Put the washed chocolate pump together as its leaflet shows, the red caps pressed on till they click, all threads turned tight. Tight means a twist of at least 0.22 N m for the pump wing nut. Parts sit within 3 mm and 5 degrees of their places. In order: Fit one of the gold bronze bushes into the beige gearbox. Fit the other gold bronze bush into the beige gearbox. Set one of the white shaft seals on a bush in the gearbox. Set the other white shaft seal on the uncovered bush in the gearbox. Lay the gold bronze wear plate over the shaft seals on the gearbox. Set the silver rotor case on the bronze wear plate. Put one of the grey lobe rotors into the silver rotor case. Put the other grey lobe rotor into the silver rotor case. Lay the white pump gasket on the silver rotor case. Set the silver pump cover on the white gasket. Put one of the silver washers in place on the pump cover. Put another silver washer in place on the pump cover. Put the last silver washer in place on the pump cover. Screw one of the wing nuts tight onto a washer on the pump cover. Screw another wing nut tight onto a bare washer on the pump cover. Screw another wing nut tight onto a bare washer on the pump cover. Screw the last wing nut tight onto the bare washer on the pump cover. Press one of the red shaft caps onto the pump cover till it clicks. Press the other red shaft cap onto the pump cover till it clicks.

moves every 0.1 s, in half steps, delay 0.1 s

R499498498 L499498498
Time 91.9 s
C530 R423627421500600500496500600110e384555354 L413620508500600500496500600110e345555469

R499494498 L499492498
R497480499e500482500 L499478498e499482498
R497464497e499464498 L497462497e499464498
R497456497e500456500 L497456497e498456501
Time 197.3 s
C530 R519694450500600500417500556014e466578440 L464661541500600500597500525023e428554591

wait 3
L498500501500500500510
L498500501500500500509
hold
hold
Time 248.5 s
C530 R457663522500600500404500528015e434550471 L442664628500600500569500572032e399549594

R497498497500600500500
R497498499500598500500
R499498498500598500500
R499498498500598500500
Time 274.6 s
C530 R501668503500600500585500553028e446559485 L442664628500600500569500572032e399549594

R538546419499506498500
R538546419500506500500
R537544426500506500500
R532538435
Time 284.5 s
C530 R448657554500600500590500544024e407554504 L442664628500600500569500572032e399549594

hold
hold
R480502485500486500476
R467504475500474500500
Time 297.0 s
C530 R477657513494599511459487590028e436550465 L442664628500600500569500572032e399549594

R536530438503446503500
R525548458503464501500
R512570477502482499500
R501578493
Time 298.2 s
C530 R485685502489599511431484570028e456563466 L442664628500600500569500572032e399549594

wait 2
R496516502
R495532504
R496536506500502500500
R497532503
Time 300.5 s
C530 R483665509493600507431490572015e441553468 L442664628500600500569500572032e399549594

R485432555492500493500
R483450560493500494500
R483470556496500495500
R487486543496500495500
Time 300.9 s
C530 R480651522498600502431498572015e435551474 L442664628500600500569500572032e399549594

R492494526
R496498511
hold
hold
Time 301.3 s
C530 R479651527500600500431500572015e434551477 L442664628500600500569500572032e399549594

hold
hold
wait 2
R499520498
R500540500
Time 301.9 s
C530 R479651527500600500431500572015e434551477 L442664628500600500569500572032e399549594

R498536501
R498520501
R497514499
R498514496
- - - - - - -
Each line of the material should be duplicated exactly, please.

Put the washed chocolate pump together as its leaflet shows, the red caps pressed on till they click, all threads turned tight. Tight means a twist of at least 0.22 N m for the pump wing nut. Parts sit within 3 mm and 5 degrees of their places. In order: Fit one of the gold bronze bushes into the beige gearbox. Fit the other gold bronze bush into the beige gearbox. Set one of the white shaft seals on a bush in the gearbox. Set the other white shaft seal on the uncovered bush in the gearbox. Lay the gold bronze wear plate over the shaft seals on the gearbox. Set the silver rotor case on the bronze wear plate. Put one of the grey lobe rotors into the silver rotor case. Put the other grey lobe rotor into the silver rotor case. Lay the white pump gasket on the silver rotor case. Set the silver pump cover on the white gasket. Put one of the silver washers in place on the pump cover. Put another silver washer in place on the pump cover. Put the last silver washer in place on the pump cover. Screw one of the wing nuts tight onto a washer on the pump cover. Screw another wing nut tight onto a bare washer on the pump cover. Screw another wing nut tight onto a bare washer on the pump cover. Screw the last wing nut tight onto the bare washer on the pump cover. Press one of the red shaft caps onto the pump cover till it clicks. Press the other red shaft cap onto the pump cover till it clicks.

moves every 0.1 s, in half steps, delay 0.1 s

R499498498 L499498498
Time 91.9 s
C530 R423627421500600500496500600110e384555354 L413620508500600500496500600110e345555469

R499494498 L499492498
R497480499e500482500 L499478498e499482498
R497464497e499464498 L497462497e499464498
R497456497e500456500 L497456497e498456501
Time 197.3 s
C530 R519694450500600500417500556014e466578440 L464661541500600500597500525023e428554591

wait 3
L498500501500500500510
L498500501500500500509
hold
hold
Time 248.5 s
C530 R457663522500600500404500528015e434550471 L442664628500600500569500572032e399549594

R497498497500600500500
R497498499500598500500
R499498498500598500500
R499498498500598500500
Time 274.6 s
C530 R501668503500600500585500553028e446559485 L442664628500600500569500572032e399549594

R538546419499506498500
R538546419500506500500
R537544426500506500500
R532538435
Time 284.5 s
C530 R448657554500600500590500544024e407554504 L442664628500600500569500572032e399549594

hold
hold
R480502485500486500476
R467504475500474500500
Time 297.0 s
C530 R477657513494599511459487590028e436550465 L442664628500600500569500572032e399549594

R536530438503446503500
R525548458503464501500
R512570477502482499500
R501578493
Time 298.2 s
C530 R485685502489599511431484570028e456563466 L442664628500600500569500572032e399549594

wait 2
R496516502
R495532504
R496536506500502500500
R497532503
Time 300.5 s
C530 R483665509493600507431490572015e441553468 L442664628500600500569500572032e399549594

R485432555492500493500
R483450560493500494500
R483470556496500495500
R487486543496500495500
Time 300.9 s
C530 R480651522498600502431498572015e435551474 L442664628500600500569500572032e399549594

R492494526
R496498511
hold
hold
Time 301.3 s
C530 R479651527500600500431500572015e434551477 L442664628500600500569500572032e399549594

hold
hold
wait 2
R499520498
R500540500
Time 301.9 s
C530 R479651527500600500431500572015e434551477 L442664628500600500569500572032e399549594

R498536501
R498520501
R497514499
R498514496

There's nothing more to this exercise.